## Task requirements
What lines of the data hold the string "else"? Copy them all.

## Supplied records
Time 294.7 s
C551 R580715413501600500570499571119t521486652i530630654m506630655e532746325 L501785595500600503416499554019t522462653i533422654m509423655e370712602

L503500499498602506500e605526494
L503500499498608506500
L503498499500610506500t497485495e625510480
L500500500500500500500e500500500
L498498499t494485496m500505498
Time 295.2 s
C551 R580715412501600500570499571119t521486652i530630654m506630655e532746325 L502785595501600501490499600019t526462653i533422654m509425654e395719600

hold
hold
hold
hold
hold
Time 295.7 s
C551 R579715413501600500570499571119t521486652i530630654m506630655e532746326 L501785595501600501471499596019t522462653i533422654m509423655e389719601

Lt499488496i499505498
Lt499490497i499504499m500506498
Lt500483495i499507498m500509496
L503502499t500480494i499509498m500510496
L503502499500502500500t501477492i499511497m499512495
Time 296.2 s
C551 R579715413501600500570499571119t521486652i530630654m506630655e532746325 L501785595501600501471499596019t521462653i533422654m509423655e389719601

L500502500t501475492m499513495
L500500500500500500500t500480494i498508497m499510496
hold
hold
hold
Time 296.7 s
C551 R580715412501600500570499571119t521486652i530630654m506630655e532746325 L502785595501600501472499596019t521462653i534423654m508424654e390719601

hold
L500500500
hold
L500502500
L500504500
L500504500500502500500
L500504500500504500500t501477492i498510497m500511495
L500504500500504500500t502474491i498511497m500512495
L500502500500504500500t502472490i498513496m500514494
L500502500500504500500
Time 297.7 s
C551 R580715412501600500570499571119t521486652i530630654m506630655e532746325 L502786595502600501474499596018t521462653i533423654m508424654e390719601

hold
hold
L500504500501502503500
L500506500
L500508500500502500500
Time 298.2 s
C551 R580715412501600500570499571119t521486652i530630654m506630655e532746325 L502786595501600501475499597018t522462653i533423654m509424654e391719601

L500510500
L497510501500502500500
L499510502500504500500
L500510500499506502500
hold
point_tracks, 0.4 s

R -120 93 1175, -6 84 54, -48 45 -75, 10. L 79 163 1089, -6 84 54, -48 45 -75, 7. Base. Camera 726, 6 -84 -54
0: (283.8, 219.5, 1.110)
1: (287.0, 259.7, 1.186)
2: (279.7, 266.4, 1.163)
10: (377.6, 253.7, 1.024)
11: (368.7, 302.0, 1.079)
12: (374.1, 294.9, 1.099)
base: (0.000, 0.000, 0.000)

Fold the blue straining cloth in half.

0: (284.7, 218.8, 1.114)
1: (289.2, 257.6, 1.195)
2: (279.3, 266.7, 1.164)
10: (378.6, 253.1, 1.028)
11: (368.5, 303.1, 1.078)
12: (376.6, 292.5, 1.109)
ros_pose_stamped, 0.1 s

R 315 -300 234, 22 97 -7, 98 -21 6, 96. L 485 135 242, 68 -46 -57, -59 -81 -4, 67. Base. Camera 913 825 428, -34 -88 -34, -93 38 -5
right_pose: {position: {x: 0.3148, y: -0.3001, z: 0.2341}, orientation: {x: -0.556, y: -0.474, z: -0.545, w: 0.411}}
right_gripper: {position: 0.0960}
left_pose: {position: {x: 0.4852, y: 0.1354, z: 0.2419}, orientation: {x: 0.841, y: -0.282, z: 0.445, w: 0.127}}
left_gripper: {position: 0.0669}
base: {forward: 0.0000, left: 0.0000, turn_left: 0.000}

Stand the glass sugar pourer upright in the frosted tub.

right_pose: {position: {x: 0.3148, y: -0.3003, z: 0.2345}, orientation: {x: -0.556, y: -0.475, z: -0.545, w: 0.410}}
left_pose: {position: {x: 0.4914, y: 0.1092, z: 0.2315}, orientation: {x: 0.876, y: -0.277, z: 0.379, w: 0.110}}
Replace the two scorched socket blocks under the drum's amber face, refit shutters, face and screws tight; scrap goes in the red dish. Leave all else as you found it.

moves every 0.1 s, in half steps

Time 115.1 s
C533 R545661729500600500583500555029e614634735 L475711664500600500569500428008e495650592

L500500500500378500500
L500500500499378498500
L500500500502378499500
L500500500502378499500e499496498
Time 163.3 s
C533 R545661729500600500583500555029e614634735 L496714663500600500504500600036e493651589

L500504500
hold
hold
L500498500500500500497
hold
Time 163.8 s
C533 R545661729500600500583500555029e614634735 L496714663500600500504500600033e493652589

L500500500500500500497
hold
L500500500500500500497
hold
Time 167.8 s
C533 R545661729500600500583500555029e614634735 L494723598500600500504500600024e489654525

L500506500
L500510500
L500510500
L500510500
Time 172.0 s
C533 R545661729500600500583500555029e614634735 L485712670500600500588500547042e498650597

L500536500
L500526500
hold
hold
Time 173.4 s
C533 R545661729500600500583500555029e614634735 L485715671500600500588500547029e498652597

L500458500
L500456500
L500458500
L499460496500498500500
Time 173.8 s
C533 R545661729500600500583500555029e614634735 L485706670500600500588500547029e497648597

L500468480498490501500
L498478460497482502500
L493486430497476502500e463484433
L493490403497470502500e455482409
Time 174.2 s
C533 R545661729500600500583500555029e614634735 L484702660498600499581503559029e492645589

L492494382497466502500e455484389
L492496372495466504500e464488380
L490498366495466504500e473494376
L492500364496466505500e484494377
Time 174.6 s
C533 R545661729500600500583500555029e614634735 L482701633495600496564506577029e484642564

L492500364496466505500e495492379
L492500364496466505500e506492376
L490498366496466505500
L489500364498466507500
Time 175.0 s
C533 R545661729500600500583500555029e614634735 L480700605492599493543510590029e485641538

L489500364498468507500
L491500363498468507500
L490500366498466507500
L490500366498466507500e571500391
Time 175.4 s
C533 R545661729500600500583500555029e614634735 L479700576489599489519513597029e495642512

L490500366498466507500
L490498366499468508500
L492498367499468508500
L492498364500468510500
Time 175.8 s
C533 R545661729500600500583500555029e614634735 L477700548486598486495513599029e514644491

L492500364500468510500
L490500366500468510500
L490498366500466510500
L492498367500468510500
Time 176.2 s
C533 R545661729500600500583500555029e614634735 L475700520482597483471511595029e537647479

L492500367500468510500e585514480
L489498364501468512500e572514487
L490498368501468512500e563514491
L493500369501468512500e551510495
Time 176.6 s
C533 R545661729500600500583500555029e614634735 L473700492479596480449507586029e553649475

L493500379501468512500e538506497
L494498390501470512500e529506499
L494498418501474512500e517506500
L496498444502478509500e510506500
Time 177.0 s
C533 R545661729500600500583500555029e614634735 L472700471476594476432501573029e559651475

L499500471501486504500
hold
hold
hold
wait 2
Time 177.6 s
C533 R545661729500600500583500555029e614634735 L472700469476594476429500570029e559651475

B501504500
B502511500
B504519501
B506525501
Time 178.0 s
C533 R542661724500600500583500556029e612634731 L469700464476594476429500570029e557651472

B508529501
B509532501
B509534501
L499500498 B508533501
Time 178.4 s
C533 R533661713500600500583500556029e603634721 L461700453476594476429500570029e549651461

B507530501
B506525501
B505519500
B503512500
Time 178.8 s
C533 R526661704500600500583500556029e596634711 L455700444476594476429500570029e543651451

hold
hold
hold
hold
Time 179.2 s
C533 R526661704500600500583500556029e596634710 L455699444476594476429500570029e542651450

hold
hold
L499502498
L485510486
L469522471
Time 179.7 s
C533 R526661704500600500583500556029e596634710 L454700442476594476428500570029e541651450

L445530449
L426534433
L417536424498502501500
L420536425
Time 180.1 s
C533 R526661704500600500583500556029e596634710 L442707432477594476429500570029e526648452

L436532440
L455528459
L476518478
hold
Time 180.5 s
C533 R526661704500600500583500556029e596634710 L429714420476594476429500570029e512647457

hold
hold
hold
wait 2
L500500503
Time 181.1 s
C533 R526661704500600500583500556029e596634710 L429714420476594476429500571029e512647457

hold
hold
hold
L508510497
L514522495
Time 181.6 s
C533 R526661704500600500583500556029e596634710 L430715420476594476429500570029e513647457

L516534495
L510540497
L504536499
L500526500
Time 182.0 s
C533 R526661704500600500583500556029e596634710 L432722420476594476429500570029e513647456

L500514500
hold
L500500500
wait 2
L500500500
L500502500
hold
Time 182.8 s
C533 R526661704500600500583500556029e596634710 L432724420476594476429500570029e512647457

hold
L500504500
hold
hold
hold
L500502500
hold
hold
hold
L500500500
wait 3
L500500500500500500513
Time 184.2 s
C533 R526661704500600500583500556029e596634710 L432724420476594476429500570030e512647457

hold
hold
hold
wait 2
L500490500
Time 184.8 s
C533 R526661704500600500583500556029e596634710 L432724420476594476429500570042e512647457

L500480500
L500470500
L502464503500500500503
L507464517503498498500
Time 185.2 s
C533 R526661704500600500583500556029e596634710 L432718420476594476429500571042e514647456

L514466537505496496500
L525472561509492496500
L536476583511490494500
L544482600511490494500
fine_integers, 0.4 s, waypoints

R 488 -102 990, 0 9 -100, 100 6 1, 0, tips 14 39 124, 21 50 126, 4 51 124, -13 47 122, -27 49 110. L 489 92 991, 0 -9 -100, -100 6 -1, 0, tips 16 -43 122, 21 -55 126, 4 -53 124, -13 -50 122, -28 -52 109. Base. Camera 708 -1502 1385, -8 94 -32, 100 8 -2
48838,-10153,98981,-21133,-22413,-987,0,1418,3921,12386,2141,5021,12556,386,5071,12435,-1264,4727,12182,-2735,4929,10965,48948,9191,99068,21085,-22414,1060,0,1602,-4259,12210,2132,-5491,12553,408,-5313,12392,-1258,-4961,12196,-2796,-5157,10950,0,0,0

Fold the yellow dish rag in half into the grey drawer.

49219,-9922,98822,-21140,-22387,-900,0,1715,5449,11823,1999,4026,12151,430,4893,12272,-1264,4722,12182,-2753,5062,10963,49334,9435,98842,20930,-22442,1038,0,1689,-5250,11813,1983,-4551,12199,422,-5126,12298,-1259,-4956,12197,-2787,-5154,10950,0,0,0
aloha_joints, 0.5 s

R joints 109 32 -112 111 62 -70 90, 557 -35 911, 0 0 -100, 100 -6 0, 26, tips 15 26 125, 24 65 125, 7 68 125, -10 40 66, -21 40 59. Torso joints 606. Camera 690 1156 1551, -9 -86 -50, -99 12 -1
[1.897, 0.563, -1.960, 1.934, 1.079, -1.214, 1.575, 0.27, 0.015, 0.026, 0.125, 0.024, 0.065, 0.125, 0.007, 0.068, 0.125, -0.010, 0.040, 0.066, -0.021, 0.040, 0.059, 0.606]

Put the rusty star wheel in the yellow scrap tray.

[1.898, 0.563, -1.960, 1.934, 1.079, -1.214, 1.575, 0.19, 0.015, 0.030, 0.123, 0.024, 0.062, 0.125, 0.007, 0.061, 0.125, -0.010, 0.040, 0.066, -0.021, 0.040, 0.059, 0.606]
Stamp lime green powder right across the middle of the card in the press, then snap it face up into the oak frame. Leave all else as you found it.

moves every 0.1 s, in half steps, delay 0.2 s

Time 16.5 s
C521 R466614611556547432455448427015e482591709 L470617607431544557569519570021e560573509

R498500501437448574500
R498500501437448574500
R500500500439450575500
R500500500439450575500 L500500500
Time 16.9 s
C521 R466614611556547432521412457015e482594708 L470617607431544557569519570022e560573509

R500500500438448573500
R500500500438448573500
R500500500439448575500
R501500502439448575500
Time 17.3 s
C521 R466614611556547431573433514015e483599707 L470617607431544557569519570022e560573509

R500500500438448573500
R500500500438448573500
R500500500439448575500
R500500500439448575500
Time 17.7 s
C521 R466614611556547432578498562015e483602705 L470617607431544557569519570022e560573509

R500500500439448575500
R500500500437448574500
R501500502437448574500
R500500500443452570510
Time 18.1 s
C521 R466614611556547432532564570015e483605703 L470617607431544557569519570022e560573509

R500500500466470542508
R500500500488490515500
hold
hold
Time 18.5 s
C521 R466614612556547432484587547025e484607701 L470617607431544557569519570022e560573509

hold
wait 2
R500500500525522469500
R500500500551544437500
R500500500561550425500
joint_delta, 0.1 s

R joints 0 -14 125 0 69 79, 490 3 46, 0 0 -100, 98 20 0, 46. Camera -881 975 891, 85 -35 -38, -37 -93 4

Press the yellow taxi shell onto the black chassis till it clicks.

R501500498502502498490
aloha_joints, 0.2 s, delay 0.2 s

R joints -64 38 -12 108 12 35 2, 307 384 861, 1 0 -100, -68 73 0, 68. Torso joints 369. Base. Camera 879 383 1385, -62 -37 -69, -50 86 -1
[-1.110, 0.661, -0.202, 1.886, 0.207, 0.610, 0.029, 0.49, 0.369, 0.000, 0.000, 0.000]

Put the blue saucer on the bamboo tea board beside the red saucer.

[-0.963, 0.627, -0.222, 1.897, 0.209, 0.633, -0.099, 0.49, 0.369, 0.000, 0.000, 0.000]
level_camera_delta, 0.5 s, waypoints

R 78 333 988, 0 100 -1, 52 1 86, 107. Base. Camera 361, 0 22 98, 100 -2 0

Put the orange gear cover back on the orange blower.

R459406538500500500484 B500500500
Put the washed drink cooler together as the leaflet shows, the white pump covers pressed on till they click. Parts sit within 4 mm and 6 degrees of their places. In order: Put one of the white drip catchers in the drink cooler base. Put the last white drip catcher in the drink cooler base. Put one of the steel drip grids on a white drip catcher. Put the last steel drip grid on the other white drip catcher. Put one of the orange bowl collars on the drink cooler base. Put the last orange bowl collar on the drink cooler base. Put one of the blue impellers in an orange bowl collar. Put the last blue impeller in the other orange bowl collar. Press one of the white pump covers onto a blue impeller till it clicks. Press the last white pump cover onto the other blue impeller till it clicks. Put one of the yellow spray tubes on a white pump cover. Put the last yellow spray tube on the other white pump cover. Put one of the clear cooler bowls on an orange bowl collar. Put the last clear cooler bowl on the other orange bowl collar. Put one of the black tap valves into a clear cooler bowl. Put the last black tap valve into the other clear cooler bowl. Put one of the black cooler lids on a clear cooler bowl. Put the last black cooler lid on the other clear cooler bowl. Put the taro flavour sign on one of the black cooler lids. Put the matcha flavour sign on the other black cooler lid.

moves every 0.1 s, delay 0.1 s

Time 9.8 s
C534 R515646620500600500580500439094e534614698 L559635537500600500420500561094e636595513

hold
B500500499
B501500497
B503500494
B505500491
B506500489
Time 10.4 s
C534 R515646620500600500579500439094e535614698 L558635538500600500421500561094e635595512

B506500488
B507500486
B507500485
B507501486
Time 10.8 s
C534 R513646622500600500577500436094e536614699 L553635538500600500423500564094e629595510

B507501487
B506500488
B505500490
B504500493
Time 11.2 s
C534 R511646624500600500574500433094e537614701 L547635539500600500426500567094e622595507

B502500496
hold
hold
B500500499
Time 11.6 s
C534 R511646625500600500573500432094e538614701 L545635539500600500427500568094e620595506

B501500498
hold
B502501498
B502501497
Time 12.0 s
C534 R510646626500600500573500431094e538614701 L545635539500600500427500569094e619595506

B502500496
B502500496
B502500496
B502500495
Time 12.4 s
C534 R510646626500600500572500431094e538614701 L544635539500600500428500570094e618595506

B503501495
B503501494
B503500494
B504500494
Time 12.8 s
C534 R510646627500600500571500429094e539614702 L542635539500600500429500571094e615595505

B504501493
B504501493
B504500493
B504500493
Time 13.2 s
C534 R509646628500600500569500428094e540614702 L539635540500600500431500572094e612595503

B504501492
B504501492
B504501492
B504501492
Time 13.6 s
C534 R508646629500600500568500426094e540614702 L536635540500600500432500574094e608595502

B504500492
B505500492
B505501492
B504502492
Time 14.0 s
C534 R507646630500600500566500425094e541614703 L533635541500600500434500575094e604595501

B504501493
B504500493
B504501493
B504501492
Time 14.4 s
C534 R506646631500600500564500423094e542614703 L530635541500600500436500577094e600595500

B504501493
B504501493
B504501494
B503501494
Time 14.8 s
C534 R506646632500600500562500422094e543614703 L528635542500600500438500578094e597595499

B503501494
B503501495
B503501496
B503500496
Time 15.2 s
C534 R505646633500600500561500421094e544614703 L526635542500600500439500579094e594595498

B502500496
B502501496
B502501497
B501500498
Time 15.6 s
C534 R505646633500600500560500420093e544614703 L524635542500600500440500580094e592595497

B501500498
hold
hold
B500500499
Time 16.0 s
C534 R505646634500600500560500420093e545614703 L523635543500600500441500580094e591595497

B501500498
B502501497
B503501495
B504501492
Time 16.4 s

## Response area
Replace the two scorched socket blocks under the drum's amber face, refit shutters, face and screws tight; scrap goes in the red dish. Leave all else as you found it.
Stamp lime green powder right across the middle of the card in the press, then snap it face up into the oak frame. Leave all else as you found it.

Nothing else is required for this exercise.